Le roman est finalement centré sur cette « énigme qui, depuis 1919, empêchait les vieillards de mourir et leurs descendants de vivre ». On va voir tout au long du livre combien la mort d'un père à la guerre de 1914-18 va entraîner de souffrances et de bouleversements pour les générations futures au sein d'une même famille. Pour l'auteure, « la défection des pères, l'absence des maris, avait commencé dans la boue de Verdun où s'étaient anéantis les principes du siècle. » L'émancipation des femmes, la disparition de l'autorité (paternelle), tous ces changements sociétaux ont commencé dès cette première guerre mondiale et la description de la famille Vernet à travers le XXe siècle rend très bien ce phénomène dans le livre, pour mieux expliquer notre société contemporaine.

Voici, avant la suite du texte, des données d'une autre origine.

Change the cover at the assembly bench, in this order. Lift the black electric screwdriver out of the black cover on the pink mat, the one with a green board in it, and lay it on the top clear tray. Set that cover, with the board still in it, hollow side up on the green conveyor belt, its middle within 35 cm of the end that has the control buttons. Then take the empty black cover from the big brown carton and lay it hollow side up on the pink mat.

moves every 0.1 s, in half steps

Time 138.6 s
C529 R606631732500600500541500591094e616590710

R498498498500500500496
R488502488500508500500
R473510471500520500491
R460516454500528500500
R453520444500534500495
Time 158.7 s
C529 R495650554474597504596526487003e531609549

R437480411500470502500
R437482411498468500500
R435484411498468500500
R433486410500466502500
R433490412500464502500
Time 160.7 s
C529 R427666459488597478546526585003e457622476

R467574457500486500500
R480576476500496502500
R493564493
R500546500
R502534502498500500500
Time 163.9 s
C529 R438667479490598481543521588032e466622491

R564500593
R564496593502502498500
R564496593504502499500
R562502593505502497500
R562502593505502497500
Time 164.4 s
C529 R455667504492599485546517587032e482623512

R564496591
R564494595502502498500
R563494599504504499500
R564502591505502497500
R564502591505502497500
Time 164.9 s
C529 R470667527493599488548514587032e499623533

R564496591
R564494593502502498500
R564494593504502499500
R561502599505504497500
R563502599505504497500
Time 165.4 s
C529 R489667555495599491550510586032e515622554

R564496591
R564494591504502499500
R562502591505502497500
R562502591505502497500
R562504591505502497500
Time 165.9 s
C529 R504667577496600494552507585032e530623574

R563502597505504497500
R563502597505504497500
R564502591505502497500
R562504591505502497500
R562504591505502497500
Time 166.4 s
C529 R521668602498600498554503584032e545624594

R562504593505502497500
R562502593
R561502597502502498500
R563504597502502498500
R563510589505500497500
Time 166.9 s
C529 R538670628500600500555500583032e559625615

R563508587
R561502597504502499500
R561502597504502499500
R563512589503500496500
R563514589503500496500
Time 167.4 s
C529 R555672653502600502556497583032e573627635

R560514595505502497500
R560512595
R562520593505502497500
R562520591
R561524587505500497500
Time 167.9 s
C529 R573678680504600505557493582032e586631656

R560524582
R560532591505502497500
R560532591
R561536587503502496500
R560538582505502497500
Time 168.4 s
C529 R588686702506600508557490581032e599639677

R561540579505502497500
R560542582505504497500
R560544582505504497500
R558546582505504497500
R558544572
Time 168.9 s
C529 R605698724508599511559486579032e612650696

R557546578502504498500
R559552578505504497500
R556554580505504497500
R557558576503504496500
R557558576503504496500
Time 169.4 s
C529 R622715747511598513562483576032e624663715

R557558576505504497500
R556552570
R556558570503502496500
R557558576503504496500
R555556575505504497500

La fin du livre est très belle et agrémentée d'une chute à laquelle je ne m'attendais pas du tout et qui m'a obligé à revoir l'histoire depuis le début. J'ai trouvé qu'une telle chute, dans un roman de près de 300 pages, dans le dernier paragraphe, était un pari très réussi et plutôt rare. J'ai beaucoup aimé la façon dont la chute est amenée tout au long du chapitre 5 : par petites touches, à plusieurs reprises, l'auteure nous parle d'une lettre écrite par Elisabeth mais elle oublie volontairement de nous en donner le contenu. Plusieurs fois je me suis dit « et la lettre au fait ? ». Evidemment, on découvrira le contenu de cette lettre avec grand étonnement… Je remercie sincèrement l'auteure pour cette belle chute très bien amenée.

Il y a énormément de choses à dire sur ce roman, beaucoup de détails qu'on aimerait garder, notamment sur les personnages. Comme Mathilde j'ai moi aussi rempli un petit carnet noir (Moleskine) de tous ces détails dont j'aimerais me souvenir. C'est difficile de parler de tout ce qui est abordé dans ce roman tant il est foisonnant.

Un roman poignant et fort à lire absolument. Merci la masse critique de Babelio pour m'avoir fait découvrir ce livre.